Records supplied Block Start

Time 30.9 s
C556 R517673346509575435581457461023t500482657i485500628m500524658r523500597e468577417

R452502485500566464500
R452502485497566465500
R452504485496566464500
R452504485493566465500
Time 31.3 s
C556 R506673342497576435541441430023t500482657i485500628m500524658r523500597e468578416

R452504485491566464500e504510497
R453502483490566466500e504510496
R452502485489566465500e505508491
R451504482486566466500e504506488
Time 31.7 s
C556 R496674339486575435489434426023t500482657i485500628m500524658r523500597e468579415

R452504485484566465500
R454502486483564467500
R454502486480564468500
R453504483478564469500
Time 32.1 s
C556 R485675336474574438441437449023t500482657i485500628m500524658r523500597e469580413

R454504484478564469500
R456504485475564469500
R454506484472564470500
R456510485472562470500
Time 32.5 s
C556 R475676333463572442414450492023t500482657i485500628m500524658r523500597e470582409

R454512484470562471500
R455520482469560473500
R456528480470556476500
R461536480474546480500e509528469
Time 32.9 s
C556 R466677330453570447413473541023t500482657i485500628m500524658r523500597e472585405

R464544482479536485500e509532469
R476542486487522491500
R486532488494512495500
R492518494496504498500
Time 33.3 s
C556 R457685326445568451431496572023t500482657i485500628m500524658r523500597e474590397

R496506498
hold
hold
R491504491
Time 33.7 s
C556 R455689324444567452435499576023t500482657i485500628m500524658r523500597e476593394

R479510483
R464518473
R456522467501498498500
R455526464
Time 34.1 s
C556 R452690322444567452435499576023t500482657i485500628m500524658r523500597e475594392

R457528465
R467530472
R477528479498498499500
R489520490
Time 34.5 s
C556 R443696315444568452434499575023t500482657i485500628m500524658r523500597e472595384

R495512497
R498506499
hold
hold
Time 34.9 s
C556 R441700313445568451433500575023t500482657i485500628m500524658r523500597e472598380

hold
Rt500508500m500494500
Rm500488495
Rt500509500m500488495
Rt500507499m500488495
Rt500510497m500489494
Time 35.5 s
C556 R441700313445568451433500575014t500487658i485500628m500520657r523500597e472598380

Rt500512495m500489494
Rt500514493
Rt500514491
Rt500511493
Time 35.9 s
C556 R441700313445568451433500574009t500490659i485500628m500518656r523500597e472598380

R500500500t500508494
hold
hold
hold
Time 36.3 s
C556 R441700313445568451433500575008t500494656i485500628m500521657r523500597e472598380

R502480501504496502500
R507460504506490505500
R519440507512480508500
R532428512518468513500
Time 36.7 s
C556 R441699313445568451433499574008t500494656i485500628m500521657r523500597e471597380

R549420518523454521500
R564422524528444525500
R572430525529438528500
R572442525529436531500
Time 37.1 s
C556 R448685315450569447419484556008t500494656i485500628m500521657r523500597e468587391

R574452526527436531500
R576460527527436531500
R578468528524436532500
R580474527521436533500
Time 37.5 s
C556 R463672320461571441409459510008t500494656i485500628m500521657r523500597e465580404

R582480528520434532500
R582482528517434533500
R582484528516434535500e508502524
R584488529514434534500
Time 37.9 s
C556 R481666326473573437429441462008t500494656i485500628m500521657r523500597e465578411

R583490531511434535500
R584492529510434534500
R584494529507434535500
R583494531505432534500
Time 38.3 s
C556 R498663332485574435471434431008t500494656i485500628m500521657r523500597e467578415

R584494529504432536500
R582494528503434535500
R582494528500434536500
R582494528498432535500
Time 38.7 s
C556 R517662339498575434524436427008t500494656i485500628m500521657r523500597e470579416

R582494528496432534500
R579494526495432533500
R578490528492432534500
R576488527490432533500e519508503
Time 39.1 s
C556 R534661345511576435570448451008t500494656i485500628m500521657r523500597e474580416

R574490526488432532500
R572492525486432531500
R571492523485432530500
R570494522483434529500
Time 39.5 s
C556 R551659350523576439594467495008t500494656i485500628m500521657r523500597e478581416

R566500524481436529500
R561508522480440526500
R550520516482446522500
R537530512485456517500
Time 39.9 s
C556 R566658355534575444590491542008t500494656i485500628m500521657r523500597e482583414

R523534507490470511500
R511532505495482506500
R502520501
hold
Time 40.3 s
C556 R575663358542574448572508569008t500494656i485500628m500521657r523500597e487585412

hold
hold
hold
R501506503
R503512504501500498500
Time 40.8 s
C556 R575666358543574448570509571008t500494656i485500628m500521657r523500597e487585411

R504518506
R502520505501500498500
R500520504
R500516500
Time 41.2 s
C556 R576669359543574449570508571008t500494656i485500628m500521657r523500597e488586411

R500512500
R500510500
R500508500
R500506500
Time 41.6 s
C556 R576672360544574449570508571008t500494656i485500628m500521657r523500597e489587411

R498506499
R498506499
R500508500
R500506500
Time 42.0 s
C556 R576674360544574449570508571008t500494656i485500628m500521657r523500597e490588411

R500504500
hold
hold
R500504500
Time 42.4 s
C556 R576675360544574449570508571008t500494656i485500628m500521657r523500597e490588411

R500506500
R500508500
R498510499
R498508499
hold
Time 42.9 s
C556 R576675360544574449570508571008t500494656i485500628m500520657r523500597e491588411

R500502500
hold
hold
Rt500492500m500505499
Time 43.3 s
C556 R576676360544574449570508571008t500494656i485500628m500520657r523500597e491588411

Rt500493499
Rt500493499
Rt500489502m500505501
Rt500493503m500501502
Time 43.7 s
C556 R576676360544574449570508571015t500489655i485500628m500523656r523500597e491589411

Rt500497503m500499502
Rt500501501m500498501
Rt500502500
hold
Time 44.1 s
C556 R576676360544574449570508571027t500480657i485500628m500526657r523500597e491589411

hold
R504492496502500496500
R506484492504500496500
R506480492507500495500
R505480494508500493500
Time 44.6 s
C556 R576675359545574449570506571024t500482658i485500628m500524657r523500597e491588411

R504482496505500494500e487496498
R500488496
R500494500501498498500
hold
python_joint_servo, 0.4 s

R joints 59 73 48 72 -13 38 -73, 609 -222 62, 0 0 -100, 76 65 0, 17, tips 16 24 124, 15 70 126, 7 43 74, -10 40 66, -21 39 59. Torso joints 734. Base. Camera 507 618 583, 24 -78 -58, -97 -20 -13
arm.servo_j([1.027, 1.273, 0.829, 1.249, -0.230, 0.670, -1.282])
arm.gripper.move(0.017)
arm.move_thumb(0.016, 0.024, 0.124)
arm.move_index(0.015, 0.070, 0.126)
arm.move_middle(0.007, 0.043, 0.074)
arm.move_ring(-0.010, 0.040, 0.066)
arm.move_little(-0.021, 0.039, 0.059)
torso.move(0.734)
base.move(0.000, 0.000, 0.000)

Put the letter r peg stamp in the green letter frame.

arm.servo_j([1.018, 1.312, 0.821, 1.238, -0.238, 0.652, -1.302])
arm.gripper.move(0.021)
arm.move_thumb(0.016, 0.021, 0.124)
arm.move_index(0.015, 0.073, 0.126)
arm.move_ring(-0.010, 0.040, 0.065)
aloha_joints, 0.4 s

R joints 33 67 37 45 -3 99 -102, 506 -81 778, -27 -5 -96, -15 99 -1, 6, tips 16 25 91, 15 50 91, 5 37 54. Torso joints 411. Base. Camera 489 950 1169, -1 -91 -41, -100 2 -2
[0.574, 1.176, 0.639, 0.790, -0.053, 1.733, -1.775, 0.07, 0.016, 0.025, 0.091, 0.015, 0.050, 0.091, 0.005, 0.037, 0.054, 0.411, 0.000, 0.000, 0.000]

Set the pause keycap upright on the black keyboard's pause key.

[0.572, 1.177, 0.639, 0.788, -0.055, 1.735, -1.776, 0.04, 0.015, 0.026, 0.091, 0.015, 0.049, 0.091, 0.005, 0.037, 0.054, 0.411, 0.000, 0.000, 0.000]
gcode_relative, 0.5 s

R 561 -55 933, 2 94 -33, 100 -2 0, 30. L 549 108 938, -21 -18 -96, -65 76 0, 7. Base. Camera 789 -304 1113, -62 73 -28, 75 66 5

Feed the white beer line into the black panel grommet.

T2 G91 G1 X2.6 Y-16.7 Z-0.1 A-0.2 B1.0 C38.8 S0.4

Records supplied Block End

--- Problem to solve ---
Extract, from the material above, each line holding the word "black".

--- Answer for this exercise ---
Set the pause keycap upright on the black keyboard's pause key.
Feed the white beer line into the black panel grommet.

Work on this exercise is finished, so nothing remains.